Mar 19, 2006

ATM fraud scandal ignites mag stripe vs. chip debate: some experts just don’t get it

Some credit and debit card security experts just don't get it. The ATM fraud scandal in the US is being called “the worst hack ever” and “the worst consumer scam to date” and has reignited debate over mag stripe vs. chip. The debate is revealing basic misunderstandings among some payments experts.

It appears that credit and debit card information was stolen along with security keys needed to re-create the PIN codes, probably from a third party processor. The information was used to create fake cards and withdraw money from ATM machines in the UK, Russia and Canada. A Bank Systems & Technology article last week, “Lessons to Learn from Citi Data Breach”, shares the viewpoints of 3 analysts, Bruce Cundiff (Javelin Strategy & Research), Jon Gossels (SystemExperts) and George Tubin (TowerGroup). Naturally, the discussion reignited the debate on mag stripe vs. chip in the US.

"This situation brings together a perfect storm of issues —mag stripe vs. chip, PIN vs. signature debit, and merchant storage of data," comments Cundiff. "I think this is potentially the beginning of building a business case for chip cards in the U.S. I'm wondering if this is the tipping point for adopting chip cards in the U.S."

Gossels is not so sure about this. "It is important to focus on what the problem is that you're trying to solve," he explains. "Smart cards would not have solved this particular problem.
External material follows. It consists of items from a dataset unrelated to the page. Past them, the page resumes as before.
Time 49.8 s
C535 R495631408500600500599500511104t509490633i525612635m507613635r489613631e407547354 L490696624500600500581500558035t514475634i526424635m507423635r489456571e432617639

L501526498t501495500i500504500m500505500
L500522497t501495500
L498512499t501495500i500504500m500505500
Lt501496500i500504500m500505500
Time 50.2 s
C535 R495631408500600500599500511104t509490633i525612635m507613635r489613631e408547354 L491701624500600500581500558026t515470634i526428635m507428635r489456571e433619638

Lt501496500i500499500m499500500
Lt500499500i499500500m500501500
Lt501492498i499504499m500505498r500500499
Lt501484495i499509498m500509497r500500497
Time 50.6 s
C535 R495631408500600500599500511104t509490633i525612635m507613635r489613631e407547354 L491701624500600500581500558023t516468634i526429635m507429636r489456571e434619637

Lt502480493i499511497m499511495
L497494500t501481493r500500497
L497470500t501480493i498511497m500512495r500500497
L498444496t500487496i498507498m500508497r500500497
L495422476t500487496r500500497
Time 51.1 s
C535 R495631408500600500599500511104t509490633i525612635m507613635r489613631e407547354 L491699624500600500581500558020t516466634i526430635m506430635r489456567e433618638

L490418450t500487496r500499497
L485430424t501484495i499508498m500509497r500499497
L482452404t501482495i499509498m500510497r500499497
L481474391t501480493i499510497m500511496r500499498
Look at the way credit cards are used over the phone. You give your name and account number to the person on the other line. It doesn't matter if they have your card, as long as they have your data."

Gossels just doesn’t get it. You can’t create a fake smart card using information provided over the phone. It sounds like he doesn’t even know which security breach everyone is talking about. People are using fake cards to pull money out of ATM machines, lots of money. Not to buy flowers over the phone.

Most UK ATM machines are smart card enabled, as are a growing number of machines in other countries. If the original cards had been EMV compliant, thieves would not have been able to use fake cards to pull all that money out.

This is also very similar to what happened in Malaysia a couple years ago with their ATM fraud. They had similar security breaches as well as things like pinhole cameras placed above ATM machines. Malaysia solved the problem by moving to chip and making it impossible to create fake cards. The US banking industry will probably spend a great deal of effort and energy trying to kill all the various sources of the problem, but since there are so many of those, they will eventually have to move to chip. Even at the POS. We've seen recent articles on Las Vegas hookers caught with mag stripe hotel keys loaded with credit card information, turning simple hotel keys into cards used to pay at POS terminals run by merchants who let the customer swipe the card, which has become a common practice over the last few years.

Alright. I’ve calmed down. Take a look at Cundiff’s blog, specifically his post, “Recent PIN fraud issues for large banks may be the start of a revolution”.

1 comment:

Sausheong said...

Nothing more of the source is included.